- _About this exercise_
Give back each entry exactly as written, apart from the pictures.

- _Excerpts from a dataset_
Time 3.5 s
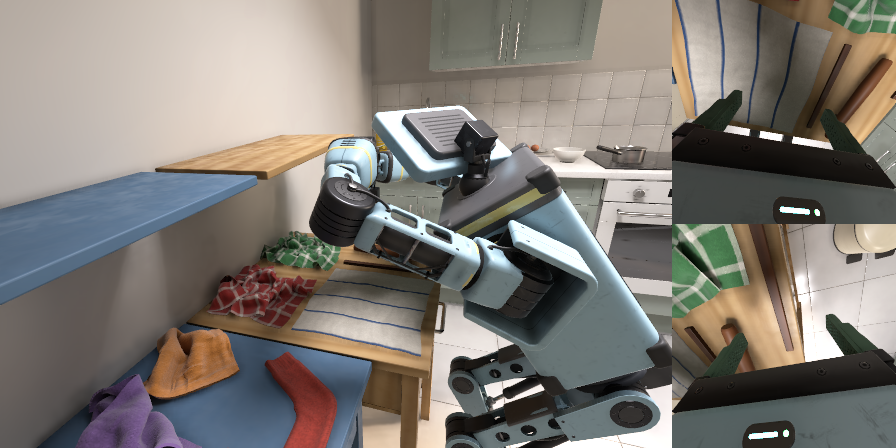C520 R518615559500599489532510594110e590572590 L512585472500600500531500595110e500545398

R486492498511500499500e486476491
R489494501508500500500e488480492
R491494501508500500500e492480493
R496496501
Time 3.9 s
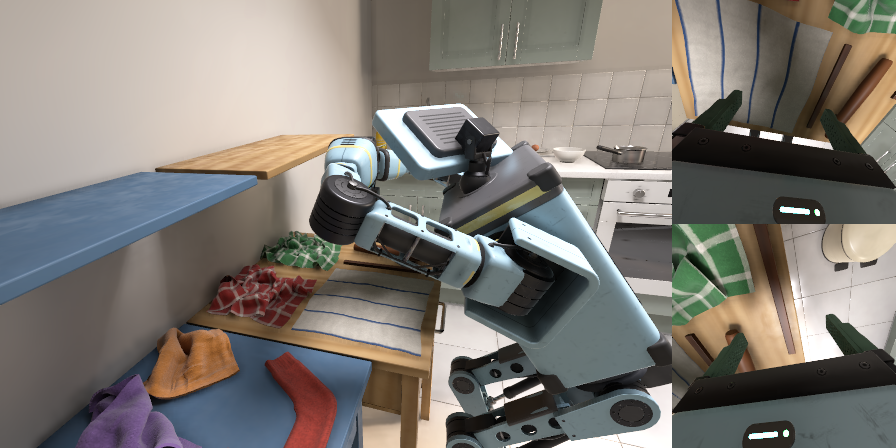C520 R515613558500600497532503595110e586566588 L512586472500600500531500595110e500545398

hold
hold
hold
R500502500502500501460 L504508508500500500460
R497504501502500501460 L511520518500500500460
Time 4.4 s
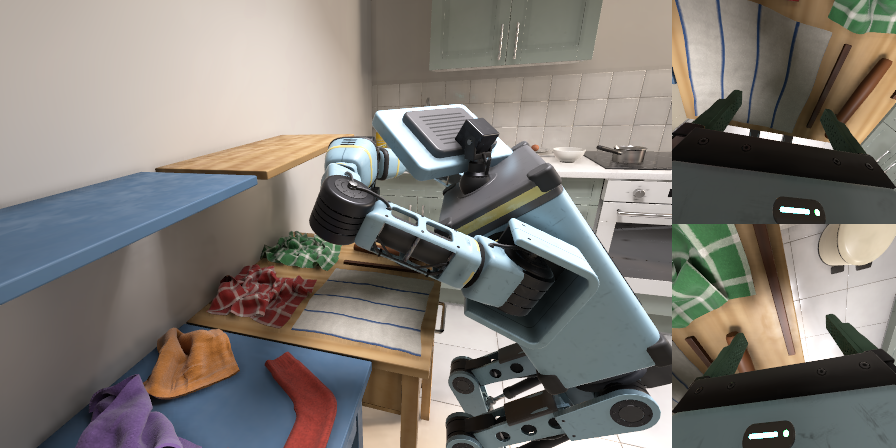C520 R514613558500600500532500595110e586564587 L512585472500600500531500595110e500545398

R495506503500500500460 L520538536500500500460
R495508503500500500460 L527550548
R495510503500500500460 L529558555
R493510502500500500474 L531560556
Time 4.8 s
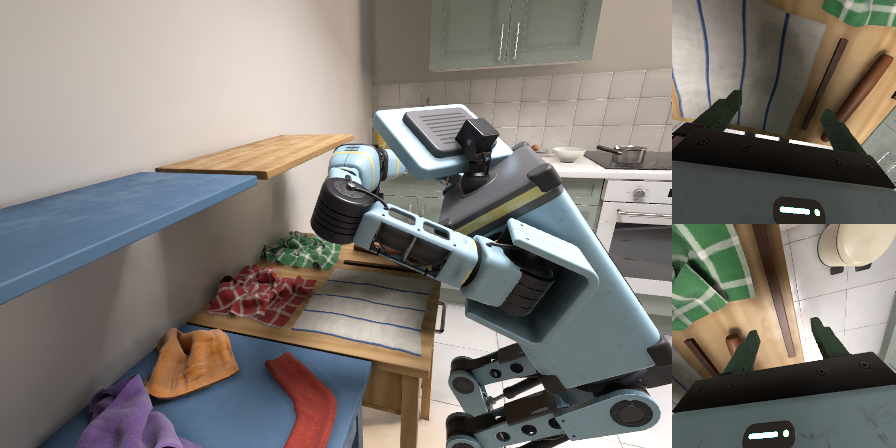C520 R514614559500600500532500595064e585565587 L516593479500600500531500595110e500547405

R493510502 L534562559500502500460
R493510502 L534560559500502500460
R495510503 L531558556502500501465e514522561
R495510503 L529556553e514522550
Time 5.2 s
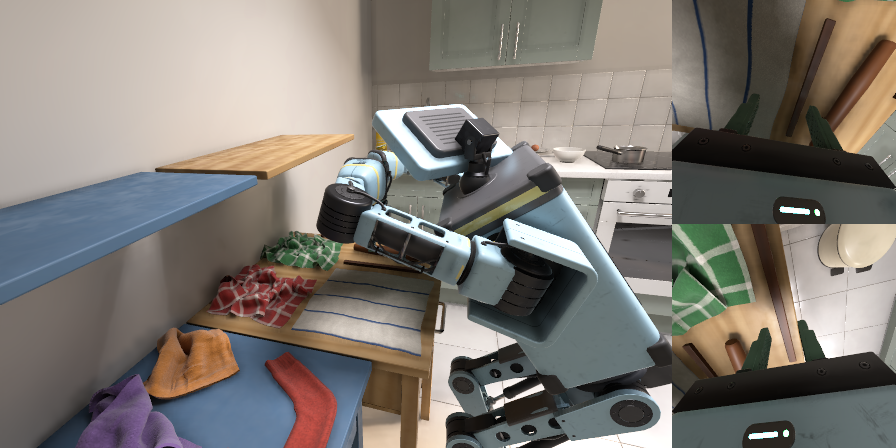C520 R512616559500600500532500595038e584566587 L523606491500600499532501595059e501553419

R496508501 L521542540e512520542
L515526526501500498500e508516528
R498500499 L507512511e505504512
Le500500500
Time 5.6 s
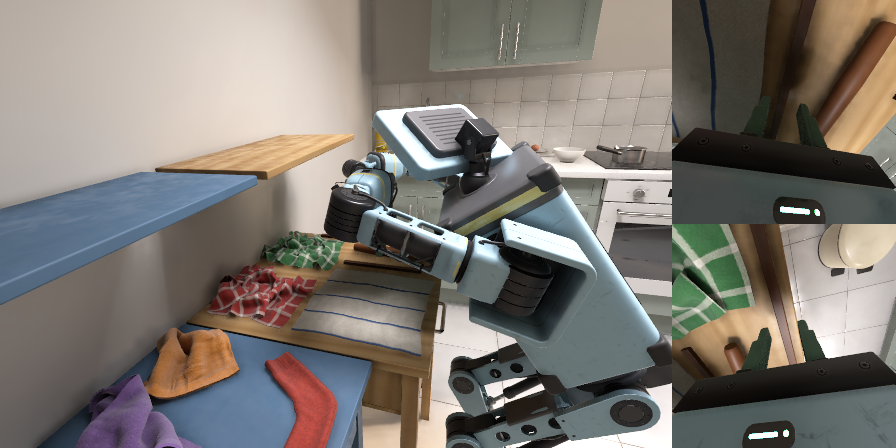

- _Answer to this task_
Time 3.5 s
C520 R518615559500599489532510594110e590572590 L512585472500600500531500595110e500545398

R486492498511500499500e486476491
R489494501508500500500e488480492
R491494501508500500500e492480493
R496496501
Time 3.9 s
C520 R515613558500600497532503595110e586566588 L512586472500600500531500595110e500545398

hold
hold
hold
R500502500502500501460 L504508508500500500460
R497504501502500501460 L511520518500500500460
Time 4.4 s
C520 R514613558500600500532500595110e586564587 L512585472500600500531500595110e500545398

R495506503500500500460 L520538536500500500460
R495508503500500500460 L527550548
R495510503500500500460 L529558555
R493510502500500500474 L531560556
Time 4.8 s
C520 R514614559500600500532500595064e585565587 L516593479500600500531500595110e500547405

R493510502 L534562559500502500460
R493510502 L534560559500502500460
R495510503 L531558556502500501465e514522561
R495510503 L529556553e514522550
Time 5.2 s
C520 R512616559500600500532500595038e584566587 L523606491500600499532501595059e501553419

R496508501 L521542540e512520542
L515526526501500498500e508516528
R498500499 L507512511e505504512
Le500500500
Time 5.6 s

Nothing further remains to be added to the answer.